Using this approach, researchers have identified that a majority of pH-sensitive residues in PhoQ localize to α1, α2, α4, and α5 and proximal regions, including β5, β6, and β7 . Many of these pH-sensitive residues form an interconnected network spanning α4 and α5 and the α/β-core .

What are the challenges in crystallizing full-length PhoQ and alternative approaches to structural determination?

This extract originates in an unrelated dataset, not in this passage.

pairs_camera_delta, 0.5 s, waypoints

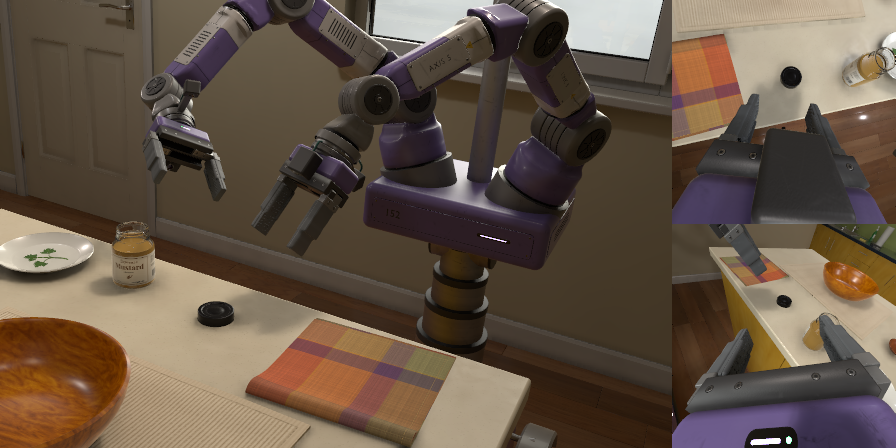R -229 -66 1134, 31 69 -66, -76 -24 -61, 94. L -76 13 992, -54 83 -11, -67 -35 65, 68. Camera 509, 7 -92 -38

Crystallizing full-length membrane proteins like PhoQ presents several challenges:

• Membrane protein solubilization: Extraction from the membrane while maintaining native conformation is difficult.

• Protein stability: Membrane proteins often have limited stability outside their native environment.

• Conformational heterogeneity: Signal transduction proteins like PhoQ may exist in multiple conformational states.

• Crystal contacts: The hydrophobic transmembrane regions limit potential crystal contacts.

Alternative approaches to structural determination include:

• Domain-based approach: Determine structures of individual domains (periplasmic, transmembrane, cytoplasmic) separately, as demonstrated with the periplasmic domain .

• Cryo-electron microscopy: Increasingly powerful for membrane protein structures without crystallization.

• NMR spectroscopy: Particularly useful for studying dynamic regions and conformational changes in response to stimuli, as shown with pH titration of the periplasmic domain .

• Computational modeling: Two-state computational models can predict conformational changes within the periplasmic dimerization interface and acidic patch .

• Disulfide cross-linking: Strategic introduction of cysteine residues can trap specific conformational states, as demonstrated with the W104C-A128C variant .

• Hydrogen-deuterium exchange mass spectrometry: Can provide information about solvent accessibility and conformational dynamics.

By combining these approaches, researchers can build comprehensive structural models of PhoQ signal transduction despite the challenges of full-length protein crystallization.